You could tell that National Legal Panel had some serious heft: The event (like the National Politics Panel, which followed) was held in the Constitution Center on Friday, and introduced by a public relations/education leader there. And then there was the way the panelists filed in — in single file, from stage right, while being announced like the day’s contestants on Jeopardy!
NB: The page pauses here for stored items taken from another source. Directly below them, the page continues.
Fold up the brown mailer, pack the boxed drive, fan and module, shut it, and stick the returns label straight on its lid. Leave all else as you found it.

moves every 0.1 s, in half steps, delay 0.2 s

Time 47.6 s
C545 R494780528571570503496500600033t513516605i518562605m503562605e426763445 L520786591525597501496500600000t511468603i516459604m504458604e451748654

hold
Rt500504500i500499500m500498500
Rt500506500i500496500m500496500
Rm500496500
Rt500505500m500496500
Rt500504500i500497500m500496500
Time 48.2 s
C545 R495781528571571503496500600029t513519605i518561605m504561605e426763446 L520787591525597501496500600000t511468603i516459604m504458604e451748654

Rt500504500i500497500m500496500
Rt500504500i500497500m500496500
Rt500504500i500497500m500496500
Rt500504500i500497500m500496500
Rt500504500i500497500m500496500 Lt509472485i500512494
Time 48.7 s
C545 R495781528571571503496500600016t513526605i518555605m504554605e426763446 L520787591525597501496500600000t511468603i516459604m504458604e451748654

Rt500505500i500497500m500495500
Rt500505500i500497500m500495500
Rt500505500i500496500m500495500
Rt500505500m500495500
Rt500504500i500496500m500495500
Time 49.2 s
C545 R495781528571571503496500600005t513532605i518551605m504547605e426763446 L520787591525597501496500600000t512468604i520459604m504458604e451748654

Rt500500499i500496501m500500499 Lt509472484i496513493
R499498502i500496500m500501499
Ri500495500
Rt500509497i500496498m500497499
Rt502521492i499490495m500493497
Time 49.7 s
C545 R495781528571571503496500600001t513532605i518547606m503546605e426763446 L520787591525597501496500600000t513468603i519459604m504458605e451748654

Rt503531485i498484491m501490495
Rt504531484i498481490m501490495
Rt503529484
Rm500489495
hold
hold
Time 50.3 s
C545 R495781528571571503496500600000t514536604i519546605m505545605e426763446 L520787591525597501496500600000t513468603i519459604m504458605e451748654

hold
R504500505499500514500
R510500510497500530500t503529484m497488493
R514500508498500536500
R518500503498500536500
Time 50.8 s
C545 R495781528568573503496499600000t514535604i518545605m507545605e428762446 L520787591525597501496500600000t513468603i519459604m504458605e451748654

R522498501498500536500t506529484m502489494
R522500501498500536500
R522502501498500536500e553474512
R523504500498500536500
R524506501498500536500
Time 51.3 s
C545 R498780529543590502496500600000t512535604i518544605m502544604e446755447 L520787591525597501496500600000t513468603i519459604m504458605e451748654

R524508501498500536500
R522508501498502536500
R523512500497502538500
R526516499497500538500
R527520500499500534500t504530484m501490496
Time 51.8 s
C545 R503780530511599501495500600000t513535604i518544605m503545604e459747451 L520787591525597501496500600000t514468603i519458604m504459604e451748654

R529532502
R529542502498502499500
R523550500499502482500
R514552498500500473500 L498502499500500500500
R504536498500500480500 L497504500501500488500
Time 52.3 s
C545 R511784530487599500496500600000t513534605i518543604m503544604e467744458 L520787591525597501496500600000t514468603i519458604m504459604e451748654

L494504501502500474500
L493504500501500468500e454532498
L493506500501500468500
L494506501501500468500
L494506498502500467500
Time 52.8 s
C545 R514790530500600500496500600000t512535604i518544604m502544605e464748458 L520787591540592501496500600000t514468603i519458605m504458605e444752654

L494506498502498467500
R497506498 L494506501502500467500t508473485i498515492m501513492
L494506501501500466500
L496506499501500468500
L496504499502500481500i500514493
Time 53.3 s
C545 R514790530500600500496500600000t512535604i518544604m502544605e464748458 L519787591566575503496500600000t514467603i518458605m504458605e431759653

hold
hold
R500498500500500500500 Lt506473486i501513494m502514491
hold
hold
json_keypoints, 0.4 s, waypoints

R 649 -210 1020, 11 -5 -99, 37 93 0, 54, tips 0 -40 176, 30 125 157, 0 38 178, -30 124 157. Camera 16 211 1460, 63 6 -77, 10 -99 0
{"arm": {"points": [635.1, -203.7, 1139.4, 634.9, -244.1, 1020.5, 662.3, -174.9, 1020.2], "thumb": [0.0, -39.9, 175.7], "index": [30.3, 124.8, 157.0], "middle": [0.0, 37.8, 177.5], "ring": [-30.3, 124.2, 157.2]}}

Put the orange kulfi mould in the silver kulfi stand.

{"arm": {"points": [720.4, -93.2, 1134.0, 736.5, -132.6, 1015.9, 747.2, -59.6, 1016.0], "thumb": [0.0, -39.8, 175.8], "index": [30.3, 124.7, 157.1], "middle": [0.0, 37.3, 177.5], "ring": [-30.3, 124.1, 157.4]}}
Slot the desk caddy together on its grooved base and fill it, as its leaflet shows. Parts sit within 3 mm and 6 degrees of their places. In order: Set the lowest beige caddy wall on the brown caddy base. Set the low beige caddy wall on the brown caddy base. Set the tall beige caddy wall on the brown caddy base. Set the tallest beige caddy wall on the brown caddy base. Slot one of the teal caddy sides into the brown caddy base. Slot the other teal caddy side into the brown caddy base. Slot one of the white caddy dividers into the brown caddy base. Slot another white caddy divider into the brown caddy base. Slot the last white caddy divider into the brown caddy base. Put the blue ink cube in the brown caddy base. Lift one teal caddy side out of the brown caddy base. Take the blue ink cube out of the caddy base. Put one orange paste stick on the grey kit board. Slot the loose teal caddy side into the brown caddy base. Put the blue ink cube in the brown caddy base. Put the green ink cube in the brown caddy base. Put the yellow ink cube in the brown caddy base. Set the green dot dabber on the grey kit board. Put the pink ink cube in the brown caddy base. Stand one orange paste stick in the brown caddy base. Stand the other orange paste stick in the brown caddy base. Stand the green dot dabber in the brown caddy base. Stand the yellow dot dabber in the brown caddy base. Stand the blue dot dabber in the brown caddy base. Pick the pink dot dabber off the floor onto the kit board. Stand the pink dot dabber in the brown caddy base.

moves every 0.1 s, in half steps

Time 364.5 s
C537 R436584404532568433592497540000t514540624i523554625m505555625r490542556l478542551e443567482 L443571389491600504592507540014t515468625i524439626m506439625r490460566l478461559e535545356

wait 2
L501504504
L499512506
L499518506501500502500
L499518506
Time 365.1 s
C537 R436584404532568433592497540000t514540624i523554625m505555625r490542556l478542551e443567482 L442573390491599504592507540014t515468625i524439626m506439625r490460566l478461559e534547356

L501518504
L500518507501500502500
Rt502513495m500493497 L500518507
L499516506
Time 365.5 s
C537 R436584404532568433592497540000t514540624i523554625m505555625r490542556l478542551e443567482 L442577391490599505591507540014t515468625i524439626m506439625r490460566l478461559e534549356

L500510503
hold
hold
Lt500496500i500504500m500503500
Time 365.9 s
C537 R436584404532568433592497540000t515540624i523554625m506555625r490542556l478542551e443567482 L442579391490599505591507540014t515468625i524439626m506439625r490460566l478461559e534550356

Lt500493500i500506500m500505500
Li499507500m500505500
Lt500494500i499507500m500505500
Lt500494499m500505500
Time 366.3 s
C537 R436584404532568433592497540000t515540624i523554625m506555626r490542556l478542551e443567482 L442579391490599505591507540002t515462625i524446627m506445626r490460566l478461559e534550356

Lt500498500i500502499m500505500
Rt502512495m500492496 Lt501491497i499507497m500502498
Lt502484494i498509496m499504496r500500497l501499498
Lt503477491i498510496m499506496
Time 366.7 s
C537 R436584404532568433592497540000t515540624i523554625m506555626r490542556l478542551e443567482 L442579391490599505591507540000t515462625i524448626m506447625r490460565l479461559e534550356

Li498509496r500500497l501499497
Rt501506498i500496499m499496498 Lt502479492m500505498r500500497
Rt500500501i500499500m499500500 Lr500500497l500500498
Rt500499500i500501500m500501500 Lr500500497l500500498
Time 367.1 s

The credentials and background of the panelists, along with the absurd depth of their knowledge, justified this folderol. Moderator Jennifer Pizer is the Legal Director at the Williams Institute (LGBT research initiative) at UCLA; William Eskridge is a Yale law professor who has written extensively on many issues related to the LGBT community, but perhaps especially about marriage equality; Hayley Gorenberg is the Deputy Director of Lambda Legal and has litigated many high-profile cases; and Janson Wu is a staff attorney for the Gay and Lesbian Legal Defenders (“GLAD”) who has also been successful in cases brought in New England to secure LGBT rights — especially with regard to the vile Defense of Marriage Act.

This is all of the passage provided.